Planète
Vingt ans après, la boue indonésienne continue d’engloutir vies et espoirs
Le 29 mai 2006, une éruption de boue dévastatrice submergeait l’est de Java. Vingt ans plus tard, les habitants déplacés réclament toujours justice et réparation.
Harwati a joint les mains pour prier au bord du lac de boue qui ne cesse de s’étendre, entourée d’une dizaine de résidents réunis pour commémorer le désastre.
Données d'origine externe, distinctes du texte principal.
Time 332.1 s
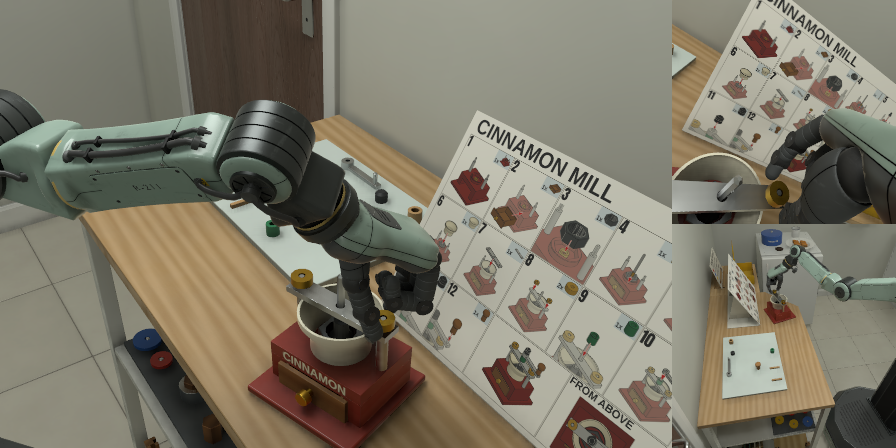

Ce rassemblement, organisé vendredi, visait à rappeler au gouvernement que les conséquences de l’immense coulée de boue pèsent encore sur la vie des sinistrés. « Même si les présidents se succèdent, nous espérons toujours que le gouvernement nous rendra justice », a déclaré cette femme de cinquante ans, pour qui la catastrophe est « loin » d’être terminée.
Les éruptions, probablement déclenchées en partie par des forages d’une compagnie pétrolière, ont détruit au moins une douzaine de villages et contraint des dizaines de milliers de personnes à l’exode. Treize personnes ont perdu la vie lors de l’explosion d’un gazoduc souterrain dans la zone sinistrée. Comme beaucoup, Harwati exige que les autorités mènent une étude approfondie sur les effets sanitaires de la boue, affirmant que de nombreux villageois ont développé des cancers depuis. Selon les autorités, plus de six cents hectares ont été engloutis, et les tentatives pour colmater la fuite, notamment avec d’énormes boules de béton, se sont révélées vaines.
Muhammad Irsyad a dû quitter son village en 2012, ne supportant plus la pollution qui s’infiltrait dans le puits dont sa famille dépendait pour cuisiner et se laver. « Quand je voulais prendre un bain, mes yeux piquaient au contact de l’eau », confie cet homme de soixante-deux ans, encore « en colère ». Vingt ans après, il tente toujours de « réorganiser » sa vie, sa famille survivant grâce à un stand de nourriture et à la vente d’eau potable.
Des études indépendantes attribuent la catastrophe à la fois aux forages de la société pétrolière et gazière PT Lapindo Brantas et au séisme survenu deux jours plus tôt à environ deux cent soixante kilomètres de là. Lapindo, appartenant à l’empire commercial de la famille Bakrie, a été condamnée à indemniser les victimes, mais les paiements ont traîné, suscitant la colère. Le gouvernement est finalement intervenu en prêtant les fonds nécessaires pour accélérer les versements. M. Irsyad qualifie d’« injustice » le recours à l’argent public pour ces indemnisations, estimant que l’entreprise devait assumer ses responsabilités.
Sollicitée pour un commentaire, la société, devenue Minarak Brantas Gas, n’a pas répondu dans l’immédiat, mais avait auparavant déclaré qu’aucune corrélation n’avait pu être prouvée entre ses activités de forage et l’éruption de boue. De leur côté, des groupes de protection de l’environnement constatent une pollution persistante des eaux souterraines à proximité, provoquant des maladies chez les habitants. « Après deux décennies, la destruction de la santé, de l’environnement et des bases de production des populations n’est pas terminée », souligne Melky Nahar, coordinateur de l’ONG Mining Advocacy Network.